Say, we found the "set of all sets that do not contain themselves" and we name it $A$.

Let us try to list out the elements of this set.
$$
A = \{A_1, A_2, ... , A_{\infty}\}
$$
But something is missing. Ask yourself, "What is $A$? What are its properties?"

You can say many points about $A$, one of them being:

$A$ does not contain itself.

This is right. That means "$A$ is a set that doesn't contain itself"

What does this also mean? It means that $A$ is **not** a set that contains "**all** sets that do not contain themselves" (because it doesn't contain $A$, that also satisfies the property).
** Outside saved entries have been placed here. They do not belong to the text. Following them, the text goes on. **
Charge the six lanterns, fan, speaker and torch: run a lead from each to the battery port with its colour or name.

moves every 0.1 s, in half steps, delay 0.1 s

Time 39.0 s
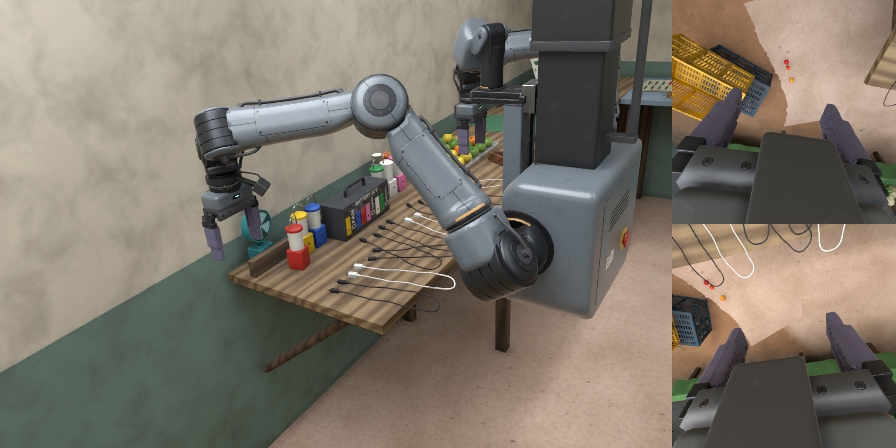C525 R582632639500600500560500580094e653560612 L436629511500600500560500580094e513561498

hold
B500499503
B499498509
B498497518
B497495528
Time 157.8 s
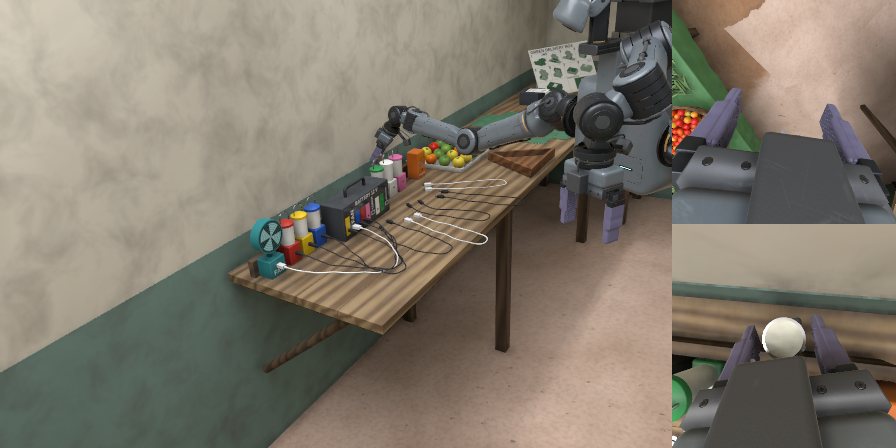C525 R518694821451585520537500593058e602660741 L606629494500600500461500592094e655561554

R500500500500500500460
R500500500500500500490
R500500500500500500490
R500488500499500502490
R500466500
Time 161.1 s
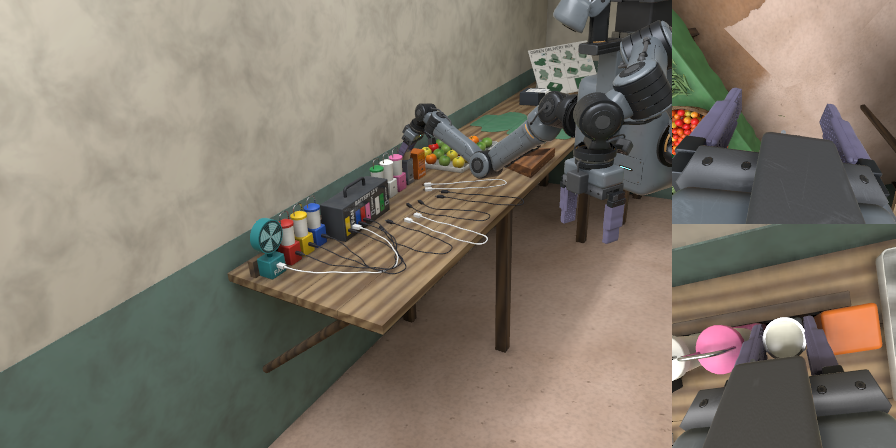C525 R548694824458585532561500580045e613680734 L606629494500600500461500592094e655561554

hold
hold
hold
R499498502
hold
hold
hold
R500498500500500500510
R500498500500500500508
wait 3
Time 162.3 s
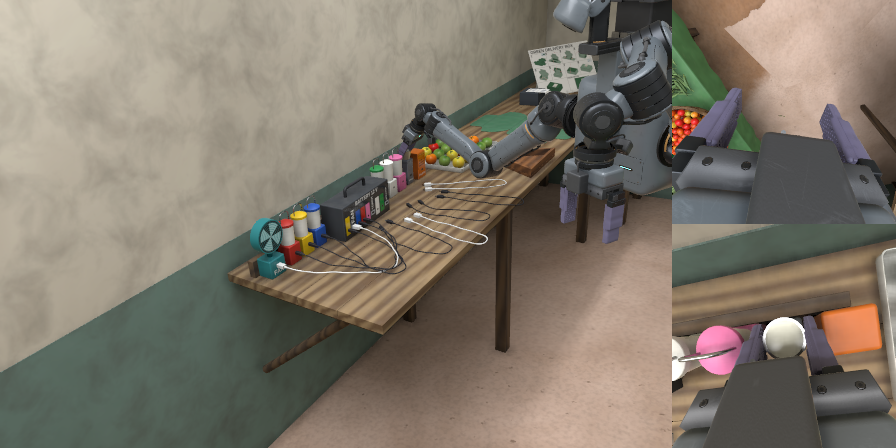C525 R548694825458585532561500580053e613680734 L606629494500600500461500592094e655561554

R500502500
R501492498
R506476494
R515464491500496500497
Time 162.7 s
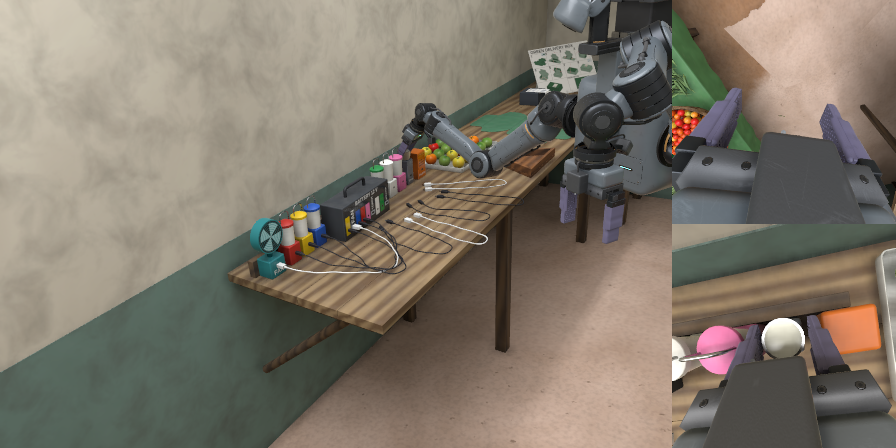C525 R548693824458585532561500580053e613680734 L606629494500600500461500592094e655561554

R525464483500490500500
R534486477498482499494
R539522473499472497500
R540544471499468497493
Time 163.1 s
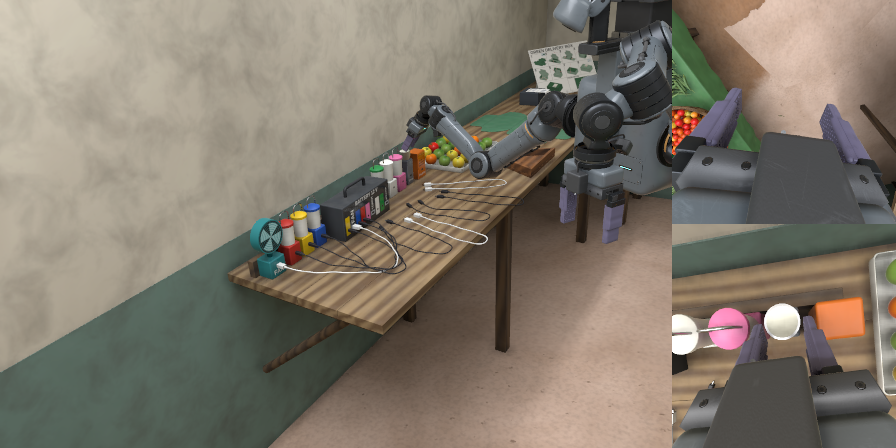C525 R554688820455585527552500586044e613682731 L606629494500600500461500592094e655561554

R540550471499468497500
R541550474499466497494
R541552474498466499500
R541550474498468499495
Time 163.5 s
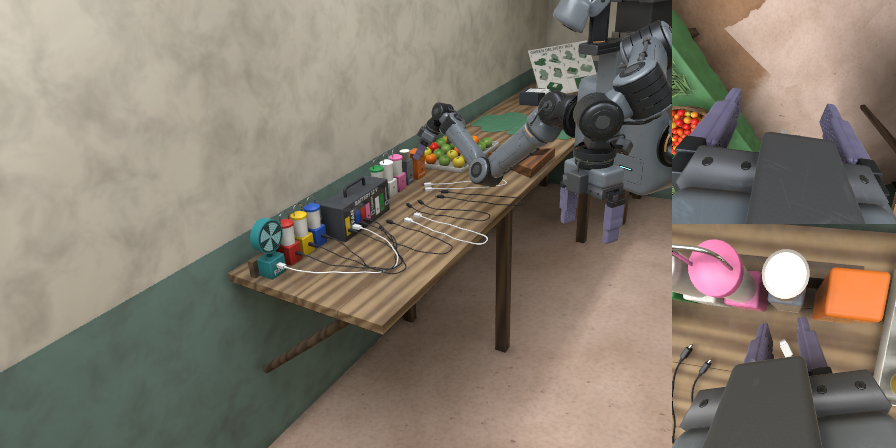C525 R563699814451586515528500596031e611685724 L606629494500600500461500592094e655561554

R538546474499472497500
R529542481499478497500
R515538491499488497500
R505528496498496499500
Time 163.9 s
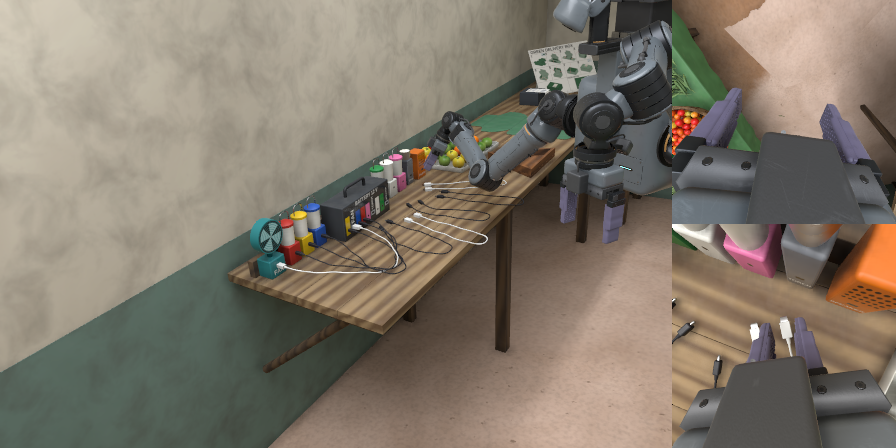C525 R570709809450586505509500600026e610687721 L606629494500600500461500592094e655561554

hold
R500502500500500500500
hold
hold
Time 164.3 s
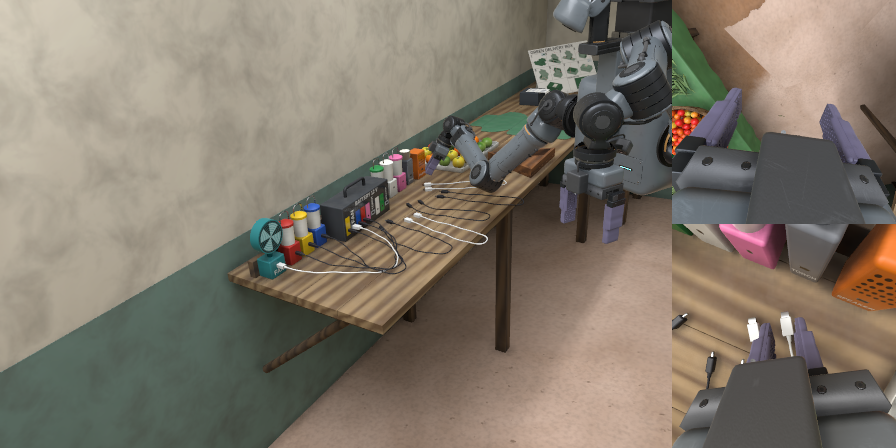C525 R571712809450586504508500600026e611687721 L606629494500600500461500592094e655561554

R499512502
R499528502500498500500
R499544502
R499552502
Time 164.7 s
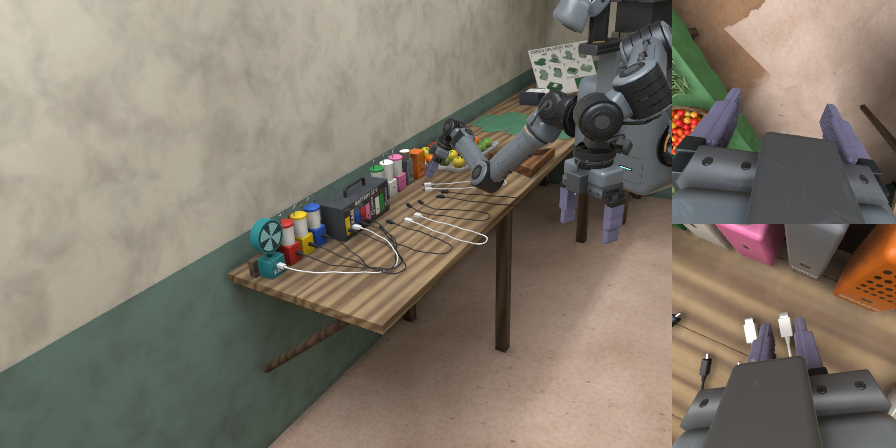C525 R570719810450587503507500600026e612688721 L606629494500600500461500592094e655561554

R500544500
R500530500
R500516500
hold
Hence, $A$ is not the set that we were looking for.

Let us consider another set $B$, that contains $A$ as an element, and the elements of $A$ too. So, it looks something like this

$$
B = \{A, A_1, A_2, ... , A_{\infty}\}
$$
But again, looking at $B$, you will find that there can be a set
$$
\{B,A, A_1, A_2, ... , A_{\infty}\}
$$
that contains sets that do not contain themselves.

Thus, we can always find one such set, and make it a member of another such set. We can keep going iteratively without any bounds or termination.

So, we cannot end up with an answer. Because there always exists a better answer for correcting the current answer's **one minor flaw**.

Again, this is a paradox, so we can't **get** an answer, neither we can prove nor disprove whether the answer exists.